For the last five parameters you might additionally want to check the documentation of CandidateVectorSearch to get a better understanding of their meaning.
An empty settings.txt
file is a valid configuration for search (default parameters will be used), however not providing a settings file at all is
not valid.
An example settings.txt
file is provided here.
Additionally its contents are listed below, which should help in understanding the formatting:
## DIGESTIONS PARAMETERS
MAX_CLEAVAGES = 2
MIN_PEP_LENGTH = 5
MAX_PEP_LENGTH = 30
## ION CALCULATION PARAMETERS
MAX_PRECURSOR_CHARGE = 4
MAX_FRAGMENT_CHARGE = +1
MAX_NEUTRAL_LOSSES = 1
MAX_NEUTRAL_LOSS_MODS = 2
#FIXED_MODIFICATIONS = None
FIXED_MODIFICATIONS = C:57.021464;
#VARIABLE_MODIFICATIONS = None
VARIABLE_MODIFICATIONS = M:15.994915;
#VARIABLE_MODIFICATIONS = M:15.994915;K:284.173607;
## SEARCH PARAMETERS
DECOY_SEARCH = true
## VECTOR SEARCH PARAMETERS
TOP_N = 1000
TOLERANCE = 0.02
NORMALIZE = false
USE_GAUSSIAN = true
MODE = CPU_SMi32
The code of this search engine is fully documented within the .cs
code files. A good entry point is the main function of CandidateSearch which is
implemented here. Documentation generated by
Doxygen is also available here:
https://hgb-bin-proteomics.github.io/CandidateSearch/
- .NET may be required on Windows systems.
- [Optional] Using GPU based approaches requires a CUDA capable GPU and CUDA version == 12.2.0 (download here). Other CUDA versions may or may not produce the desired results (see this issue).
Compiled DLLs and and executables are available in the exe
folder or in
Releases.
We supply compiled executables and DLLs for:
- Windows 10/11 (x86, 64-bit)
- Ubuntu 22.04 (x86, 64-bit)
- macOS 14.4 (arm, 64-bit)
For other operating systems/architectures please compile the source code yourself!

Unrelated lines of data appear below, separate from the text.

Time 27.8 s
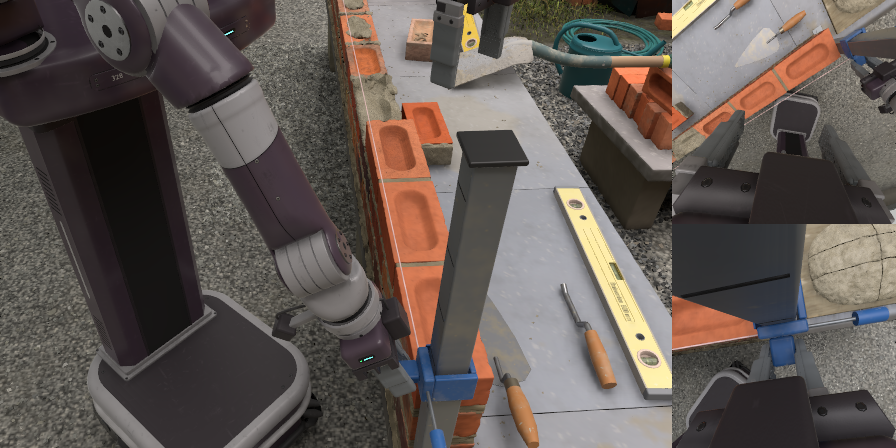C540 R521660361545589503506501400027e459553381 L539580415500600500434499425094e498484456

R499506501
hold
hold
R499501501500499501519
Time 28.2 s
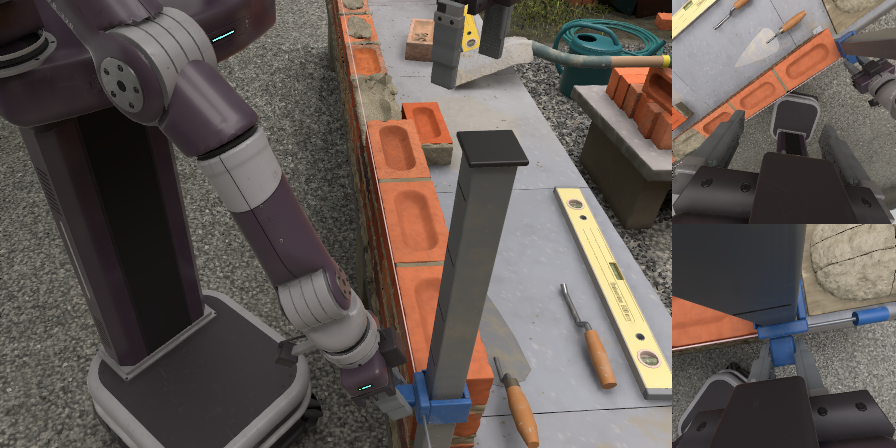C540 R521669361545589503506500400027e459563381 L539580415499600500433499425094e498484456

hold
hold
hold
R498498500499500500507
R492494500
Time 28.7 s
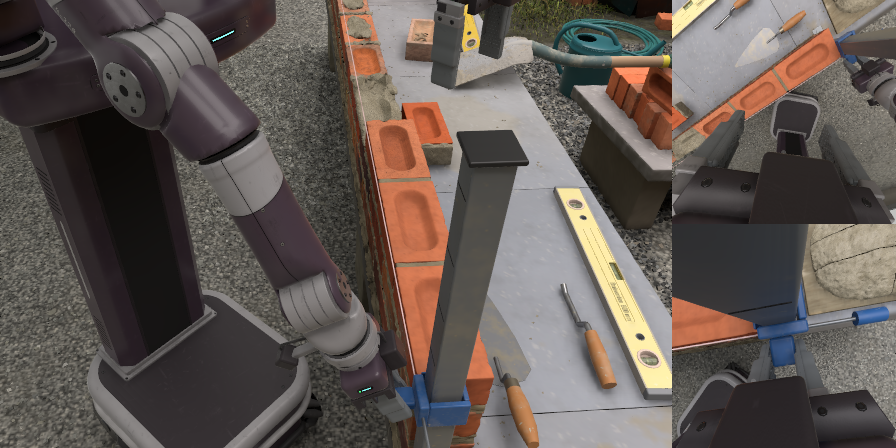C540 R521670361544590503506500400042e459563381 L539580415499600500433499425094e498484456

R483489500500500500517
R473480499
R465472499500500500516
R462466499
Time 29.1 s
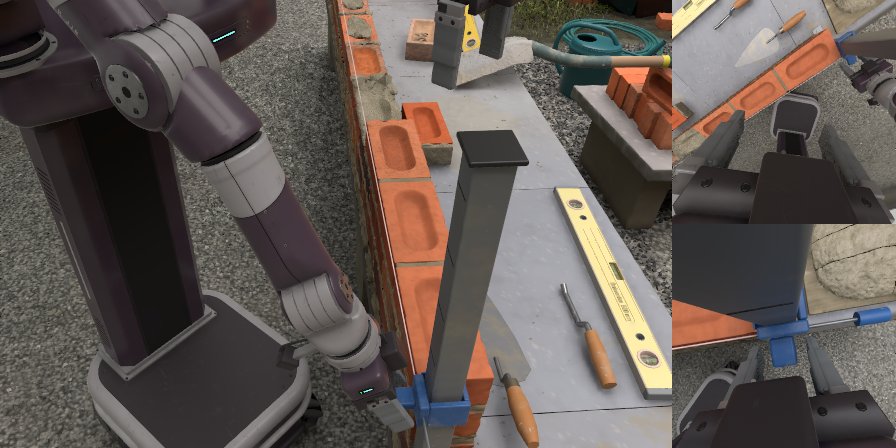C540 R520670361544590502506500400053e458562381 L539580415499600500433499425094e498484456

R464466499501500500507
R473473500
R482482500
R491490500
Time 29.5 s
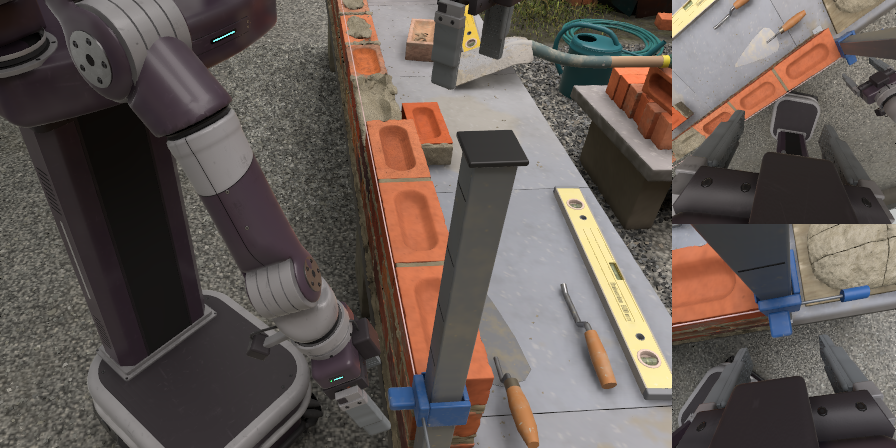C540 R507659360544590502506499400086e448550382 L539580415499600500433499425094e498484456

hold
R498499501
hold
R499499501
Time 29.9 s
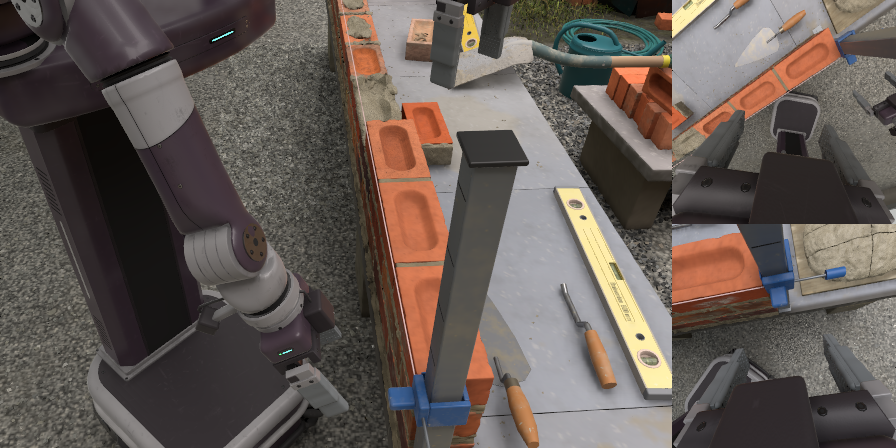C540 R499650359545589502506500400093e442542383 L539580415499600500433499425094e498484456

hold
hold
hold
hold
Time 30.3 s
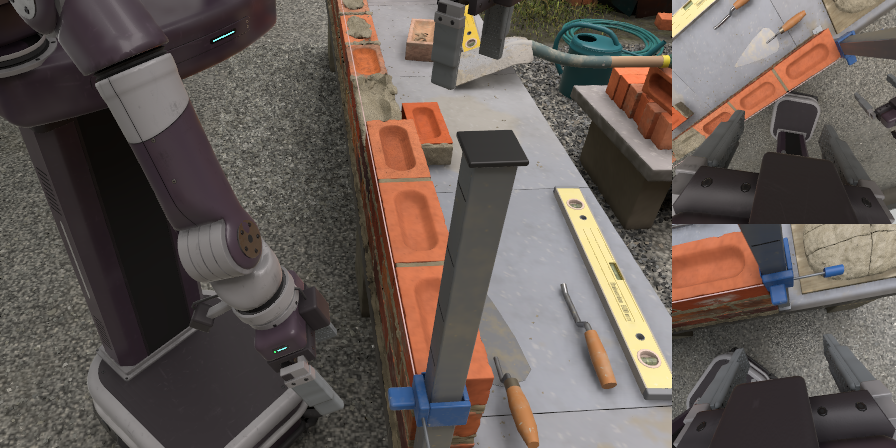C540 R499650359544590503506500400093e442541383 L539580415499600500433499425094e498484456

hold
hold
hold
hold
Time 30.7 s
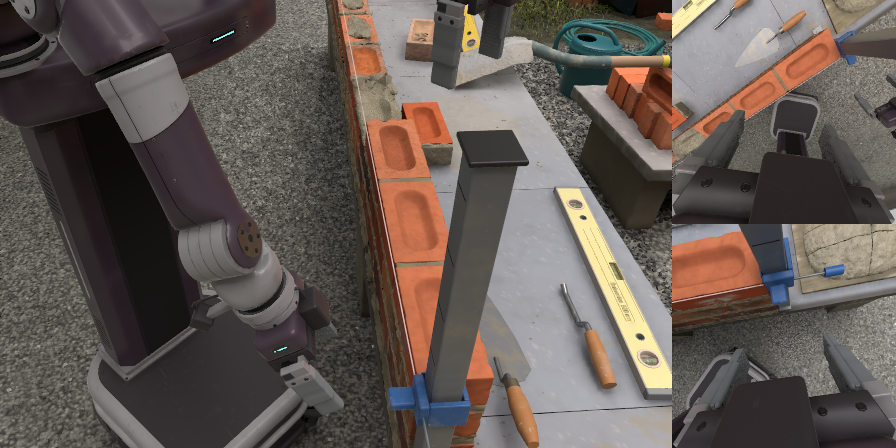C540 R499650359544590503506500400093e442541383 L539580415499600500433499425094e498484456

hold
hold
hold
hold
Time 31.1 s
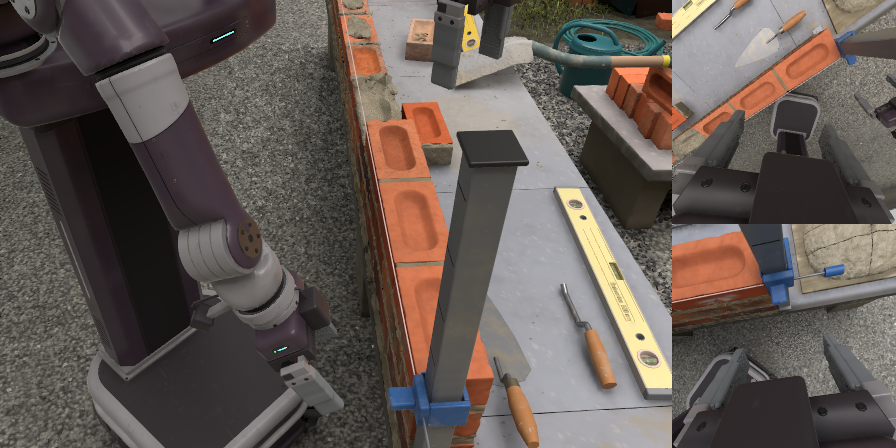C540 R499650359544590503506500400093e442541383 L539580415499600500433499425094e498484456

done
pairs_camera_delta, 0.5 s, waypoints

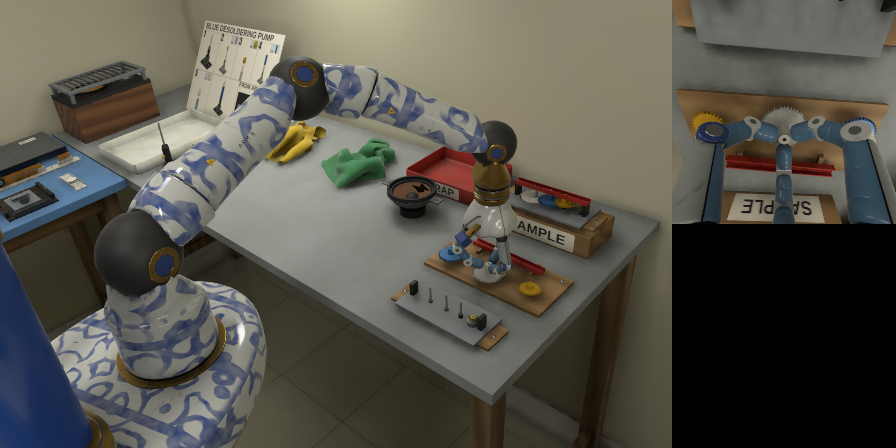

You will also need to compile CandidateVectorSearch!
This a proof-of-concept implementation that shows the applicability of our CandidateVectorSearch approach and not a fully fledged search engine, therefore this implementation comes with a few limitations:
- We currently only have implemented tryptic digestion.
- You can implement your own digestion here.
- We currently have not implemented support for N- or C-terminal modifications.
- We currently have only implemented support for one possible modification per amino acid.
- We only support spectra in centroid mode (we can't really do anything with spectra in profile mode).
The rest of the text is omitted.